16 Want hoeveel zij ook gebruikten, er zat steeds genoeg meel in de pot en olie in de kruik, precies zoals de Here door Elia had laten beloven.

17 Maar op een dag werd de zoon van de vrouw erg ziek en stierf ten slotte. 18 ‘Man van God,’ zei de vrouw, ‘wat hebt u mij aangedaan? Bent u hier gekomen om mij te straffen voor mijn zonden, door mijn zoon te laten sterven?’ 19 ‘Geef hem maar aan mij,’ antwoordde Elia.

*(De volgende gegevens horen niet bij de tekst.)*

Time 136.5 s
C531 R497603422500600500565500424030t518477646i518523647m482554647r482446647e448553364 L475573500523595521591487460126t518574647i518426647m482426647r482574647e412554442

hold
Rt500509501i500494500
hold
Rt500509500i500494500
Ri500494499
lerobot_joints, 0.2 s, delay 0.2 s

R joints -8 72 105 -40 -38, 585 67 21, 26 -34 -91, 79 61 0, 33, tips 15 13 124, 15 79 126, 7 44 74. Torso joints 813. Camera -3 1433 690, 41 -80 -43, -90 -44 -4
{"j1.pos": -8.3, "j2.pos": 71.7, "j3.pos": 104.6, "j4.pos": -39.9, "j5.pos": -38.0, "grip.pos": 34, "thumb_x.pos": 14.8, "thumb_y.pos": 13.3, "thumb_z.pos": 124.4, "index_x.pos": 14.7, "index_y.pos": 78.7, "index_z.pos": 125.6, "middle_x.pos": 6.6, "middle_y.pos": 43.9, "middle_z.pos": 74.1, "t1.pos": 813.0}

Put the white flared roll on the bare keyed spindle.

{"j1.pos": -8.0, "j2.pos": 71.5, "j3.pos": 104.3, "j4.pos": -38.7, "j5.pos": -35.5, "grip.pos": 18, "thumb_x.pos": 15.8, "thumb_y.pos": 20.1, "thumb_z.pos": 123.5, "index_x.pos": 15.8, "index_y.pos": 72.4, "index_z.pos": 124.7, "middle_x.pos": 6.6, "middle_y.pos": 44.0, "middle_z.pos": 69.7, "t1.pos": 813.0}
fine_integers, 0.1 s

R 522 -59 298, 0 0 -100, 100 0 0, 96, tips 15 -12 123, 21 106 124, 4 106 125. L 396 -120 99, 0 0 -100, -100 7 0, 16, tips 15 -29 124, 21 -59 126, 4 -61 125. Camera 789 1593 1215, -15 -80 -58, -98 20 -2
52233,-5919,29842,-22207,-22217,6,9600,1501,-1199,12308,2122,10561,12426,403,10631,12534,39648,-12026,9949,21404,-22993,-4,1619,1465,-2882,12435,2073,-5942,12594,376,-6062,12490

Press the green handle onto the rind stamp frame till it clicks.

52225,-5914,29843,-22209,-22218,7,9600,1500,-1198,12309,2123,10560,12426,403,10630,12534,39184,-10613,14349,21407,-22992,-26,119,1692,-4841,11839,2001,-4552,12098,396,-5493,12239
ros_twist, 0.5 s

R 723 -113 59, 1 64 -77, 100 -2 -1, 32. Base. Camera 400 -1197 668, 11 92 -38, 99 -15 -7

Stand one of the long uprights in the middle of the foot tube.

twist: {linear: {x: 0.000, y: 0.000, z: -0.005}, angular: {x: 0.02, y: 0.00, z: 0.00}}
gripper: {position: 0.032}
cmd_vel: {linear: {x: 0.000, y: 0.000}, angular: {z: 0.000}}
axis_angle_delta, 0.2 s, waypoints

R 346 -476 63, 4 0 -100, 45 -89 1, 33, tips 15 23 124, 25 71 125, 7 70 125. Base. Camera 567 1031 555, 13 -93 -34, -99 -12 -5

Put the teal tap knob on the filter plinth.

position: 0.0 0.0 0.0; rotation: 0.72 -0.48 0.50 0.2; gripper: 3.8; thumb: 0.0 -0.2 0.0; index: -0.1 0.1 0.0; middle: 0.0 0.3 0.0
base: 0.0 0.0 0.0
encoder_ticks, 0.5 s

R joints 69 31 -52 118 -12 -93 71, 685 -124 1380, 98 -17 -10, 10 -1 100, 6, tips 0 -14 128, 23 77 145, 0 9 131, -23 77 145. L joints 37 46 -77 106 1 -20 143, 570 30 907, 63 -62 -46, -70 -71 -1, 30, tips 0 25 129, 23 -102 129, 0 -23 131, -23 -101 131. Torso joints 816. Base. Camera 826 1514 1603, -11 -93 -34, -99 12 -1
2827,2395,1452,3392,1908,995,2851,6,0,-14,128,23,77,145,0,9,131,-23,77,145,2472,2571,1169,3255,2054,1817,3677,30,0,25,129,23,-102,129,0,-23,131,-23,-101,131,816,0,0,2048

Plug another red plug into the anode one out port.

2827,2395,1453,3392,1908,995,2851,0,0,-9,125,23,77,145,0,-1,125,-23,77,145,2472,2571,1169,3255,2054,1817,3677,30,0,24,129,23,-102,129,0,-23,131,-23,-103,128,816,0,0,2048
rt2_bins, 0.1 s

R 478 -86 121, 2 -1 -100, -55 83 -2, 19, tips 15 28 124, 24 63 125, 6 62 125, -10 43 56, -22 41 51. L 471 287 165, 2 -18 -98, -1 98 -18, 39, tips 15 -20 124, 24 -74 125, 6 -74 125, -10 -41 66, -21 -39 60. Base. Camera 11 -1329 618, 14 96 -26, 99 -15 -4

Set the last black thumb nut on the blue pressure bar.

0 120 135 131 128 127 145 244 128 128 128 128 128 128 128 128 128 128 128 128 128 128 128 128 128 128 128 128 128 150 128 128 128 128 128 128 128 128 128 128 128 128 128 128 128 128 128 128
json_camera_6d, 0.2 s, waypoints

Hij nam het dode lichaam van de jongen mee naar boven en legde hem in de logeerkamer waar hij zelf sliep. 20 Toen riep hij tot de Here: ‘O Here, mijn God, waarom hebt U deze weduwe bij wie ik verblijf, zo getroffen en haar zoon gedood?’ 21 Hij ging driemaal languit boven op de jongen liggen en riep naar de Here: ‘Ach Here, mijn God, laat dit kind alstublieft weer levend worden.’ 22 De Here verhoorde het gebed van Elia, de ziel van het kind keerde terug en hij werd weer levend. 23 Elia nam hem mee naar beneden en gaf hem aan zijn moeder. ‘Kijk, hij leeft,’ zei hij. 24 ‘Nu weet ik zeker dat u een profeet bent,’ zei zij, ‘en dat alles wat u zegt, van de Here afkomstig is!’